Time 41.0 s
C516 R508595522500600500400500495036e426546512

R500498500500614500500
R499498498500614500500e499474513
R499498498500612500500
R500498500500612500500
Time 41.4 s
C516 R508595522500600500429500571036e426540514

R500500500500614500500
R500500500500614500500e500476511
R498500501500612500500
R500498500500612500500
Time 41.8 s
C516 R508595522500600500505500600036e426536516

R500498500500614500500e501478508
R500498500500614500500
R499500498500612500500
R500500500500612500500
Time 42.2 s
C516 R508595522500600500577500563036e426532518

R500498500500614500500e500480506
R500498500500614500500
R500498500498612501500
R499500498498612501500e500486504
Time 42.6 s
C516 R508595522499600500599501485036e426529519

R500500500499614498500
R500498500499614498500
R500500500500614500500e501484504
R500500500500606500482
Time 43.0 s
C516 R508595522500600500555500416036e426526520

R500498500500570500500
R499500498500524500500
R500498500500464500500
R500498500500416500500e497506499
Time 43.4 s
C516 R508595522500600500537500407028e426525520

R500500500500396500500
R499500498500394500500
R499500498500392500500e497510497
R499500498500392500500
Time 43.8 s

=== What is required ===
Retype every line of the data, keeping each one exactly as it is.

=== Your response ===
Time 41.0 s
C516 R508595522500600500400500495036e426546512

R500498500500614500500
R499498498500614500500e499474513
R499498498500612500500
R500498500500612500500
Time 41.4 s
C516 R508595522500600500429500571036e426540514

R500500500500614500500
R500500500500614500500e500476511
R498500501500612500500
R500498500500612500500
Time 41.8 s
C516 R508595522500600500505500600036e426536516

R500498500500614500500e501478508
R500498500500614500500
R499500498500612500500
R500500500500612500500
Time 42.2 s
C516 R508595522500600500577500563036e426532518

R500498500500614500500e500480506
R500498500500614500500
R500498500498612501500
R499500498498612501500e500486504
Time 42.6 s
C516 R508595522499600500599501485036e426529519

R500500500499614498500
R500498500499614498500
R500500500500614500500e501484504
R500500500500606500482
Time 43.0 s
C516 R508595522500600500555500416036e426526520

R500498500500570500500
R499500498500524500500
R500498500500464500500
R500498500500416500500e497506499
Time 43.4 s
C516 R508595522500600500537500407028e426525520

R500500500500396500500
R499500498500394500500
R499500498500392500500e497510497
R499500498500392500500
Time 43.8 s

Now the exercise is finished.